1. The method for detecting the audio activity comprising:
forming or receiving samples of an audio signal;
forming feature vectors from said samples of the audio signal;
projecting said feature vector by a discriminant vector to form a projection values for said feature vectors;
calculating a statistical value of a number of projection values; and
determining the audio activity on the basis of said statistical value.
2. The method according to claim 1, wherein said calculation of said statistical value is calculated as a running statistical value.
3. The method according to claim 1, wherein said calculation of said statistical value is calculated by frames.
4. The method according to claim 1, wherein said statistical value is calculated by calculating a mean value of said projection values.
5. The method according to claim 1, wherein a minimum value and a maximum value of said statistical value of projection values is detected.
6. The method according to claim 5, wherein it is determined whether the monitored audio activity has begun on the basis of said minimum value, said maximum value and said projection value.
7. The method according to claim 1, wherein the audio activity is detected when said statistical value classified as audio activity frame is found from the number of said projected values.
8. The method according to claim 1, wherein said determining comprises comparing the maximum value with a predetermined high noise threshold value to determine whether the monitored audio activity has begun.
9. The method according to claim 8, wherein it further comprises comparing the difference of the maximum value and the minimum value with a first difference threshold to determine whether the monitored audio activity has begun if said comparison of the maximum value with a predetermined high noise threshold value did not indicate that the monitored audio activity has begun.
10. The method according to claim 9, wherein it further comprises comparing the difference of the maximum value and the minimum value with a second difference threshold to determine whether the monitored audio activity has begun if said comparison of the difference of the maximum value and the minimum value with a first difference threshold did not indicate that the monitored audio activity has begun.
11. The method according to claim 10, wherein it further comprises comparing the projection value of a frame with a threshold value to determine whether the monitored audio activity has begun if said comparison of the difference of the maximum value and the minimum value with a second difference threshold did not indicate that the monitored audio activity has begun.

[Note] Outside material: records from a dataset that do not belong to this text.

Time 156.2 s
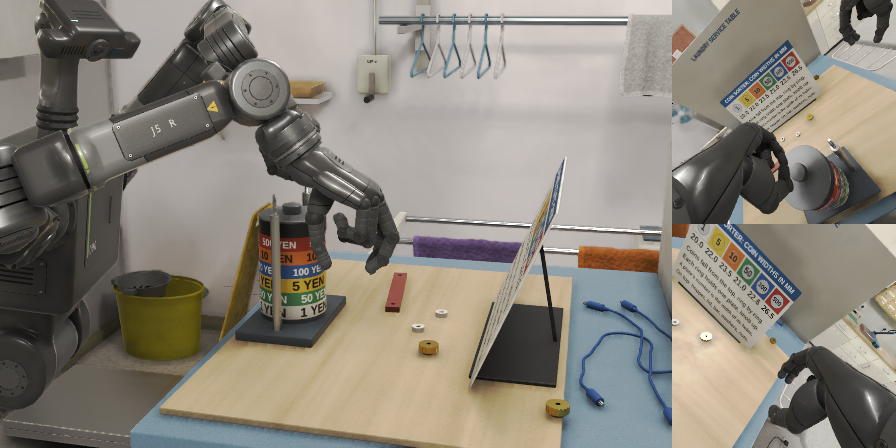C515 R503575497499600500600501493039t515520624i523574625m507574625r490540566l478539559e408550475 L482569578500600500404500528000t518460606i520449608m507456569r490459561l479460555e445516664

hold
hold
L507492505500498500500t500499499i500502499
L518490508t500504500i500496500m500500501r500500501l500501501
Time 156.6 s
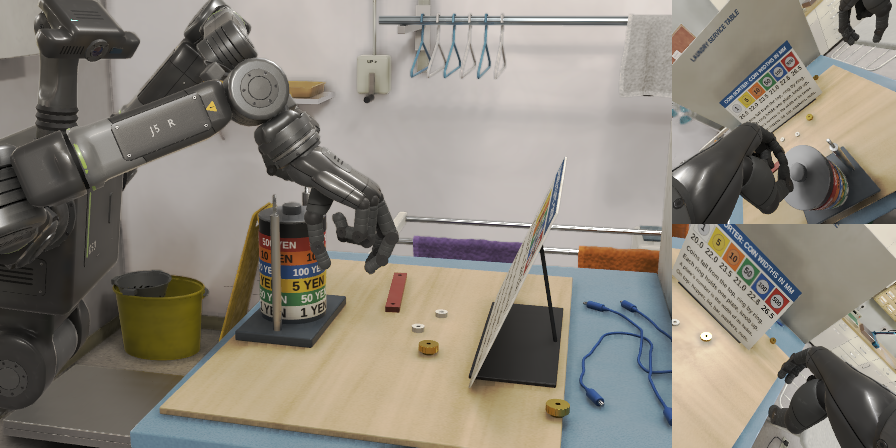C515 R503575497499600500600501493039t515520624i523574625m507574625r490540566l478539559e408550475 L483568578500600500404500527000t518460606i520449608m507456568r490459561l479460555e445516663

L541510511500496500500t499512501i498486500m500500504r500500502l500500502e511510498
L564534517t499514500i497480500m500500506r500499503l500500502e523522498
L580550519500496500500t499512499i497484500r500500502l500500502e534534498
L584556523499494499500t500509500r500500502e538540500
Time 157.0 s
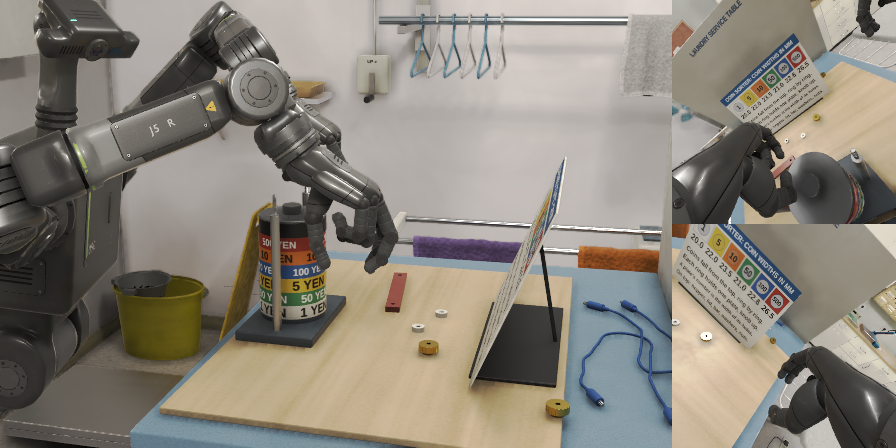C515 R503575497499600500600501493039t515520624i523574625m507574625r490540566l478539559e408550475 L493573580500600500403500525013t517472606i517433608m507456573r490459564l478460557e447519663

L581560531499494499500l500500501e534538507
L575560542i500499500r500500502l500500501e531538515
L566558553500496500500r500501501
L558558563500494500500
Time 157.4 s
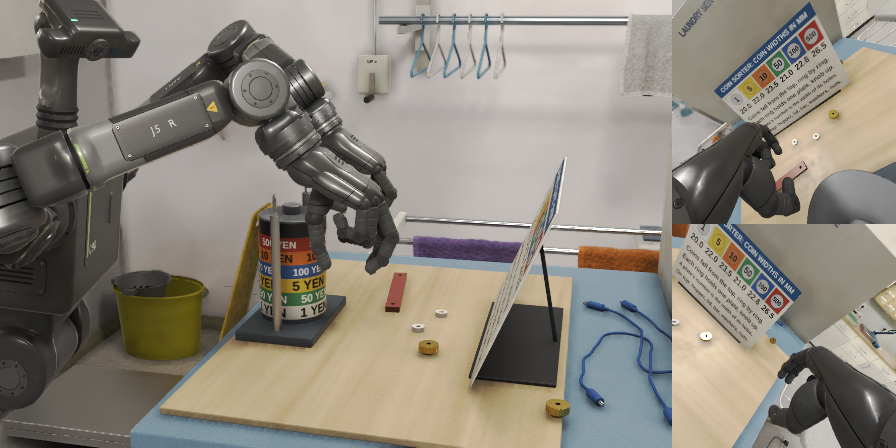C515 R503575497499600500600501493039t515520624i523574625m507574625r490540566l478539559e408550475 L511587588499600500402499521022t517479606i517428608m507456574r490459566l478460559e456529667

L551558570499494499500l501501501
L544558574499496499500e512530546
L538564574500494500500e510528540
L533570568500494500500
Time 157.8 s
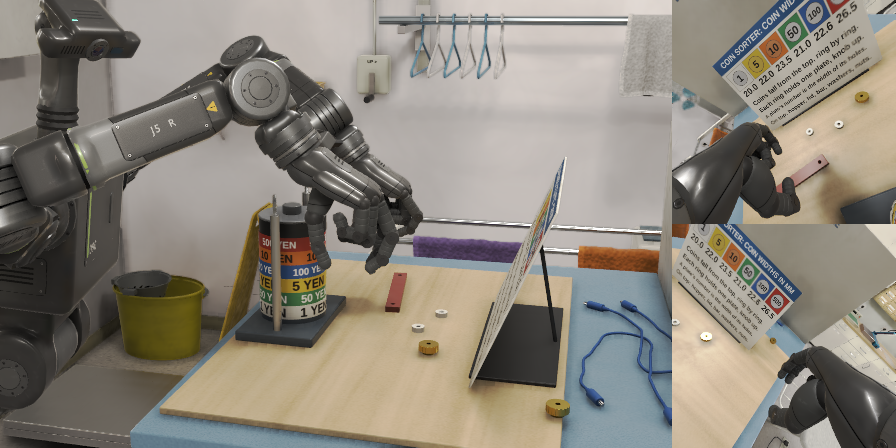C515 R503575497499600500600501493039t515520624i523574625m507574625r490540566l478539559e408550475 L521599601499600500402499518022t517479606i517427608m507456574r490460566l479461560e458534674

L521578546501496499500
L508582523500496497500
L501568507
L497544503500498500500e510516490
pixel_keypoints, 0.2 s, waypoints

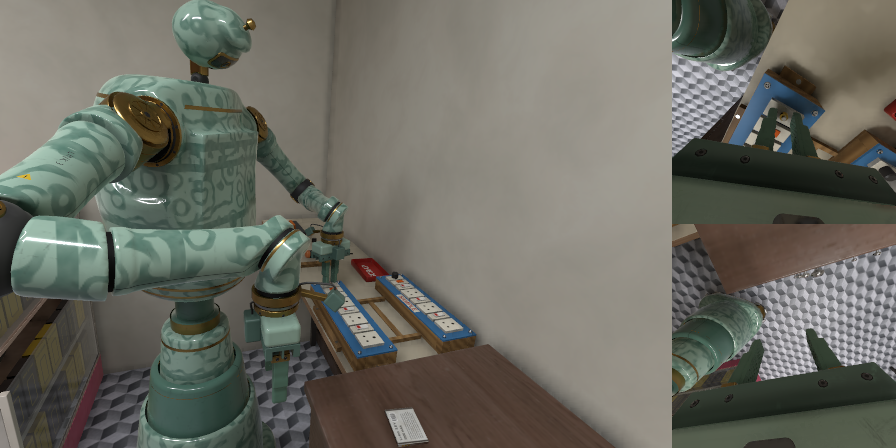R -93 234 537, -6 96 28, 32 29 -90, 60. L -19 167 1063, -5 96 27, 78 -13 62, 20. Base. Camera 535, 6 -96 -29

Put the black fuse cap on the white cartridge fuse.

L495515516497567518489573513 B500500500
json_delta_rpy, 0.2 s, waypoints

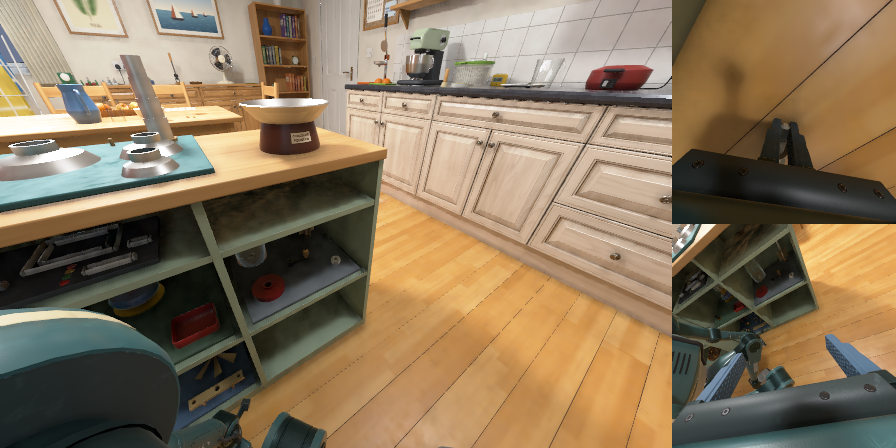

12. The method according to claim 1, wherein it comprises comparing the projection value of a frame with a threshold value to determine whether the monitored audio activity has begun.
13. The method according to claim 1, wherein it comprises magnifying said the statistical values by a magnifier before performing said determining.
14. Speech recognizer comprising:
a sampler for forming or receiving samples of an speech signal;
a feature vector forming block to form feature vectors from the samples of said speech signal;
a discriminator for projecting said feature vectors by a discriminant vector to form projection values for the feature vectors;
a calculation block for calculating a statistical value of a number of said projection values; and
a detector for detecting the speech activity.
15. The speech recognizer according to claim 14, wherein said calculation block is arranged to perform said calculation of said statistical value as a running mean.
16. The speech recognizer according to claim 14, wherein said calculation block is arranged to perform said calculation of said statistical value by frames.
17. The speech recognizer according to claim 14, wherein said calculation block is arranged to perform said calculation of said statistical value by calculating a mean value of said projection values.
18. The speech recognizer according to claim 14, wherein it contains means for detecting minimum and maximum value of said number of projection values.
19. The speech recognizer according to claim 18, wherein said detector comprises a classifier for classifying the projected values as speech activity or non-speech activity on the basis of said minimum value, said maximum value and said projection value.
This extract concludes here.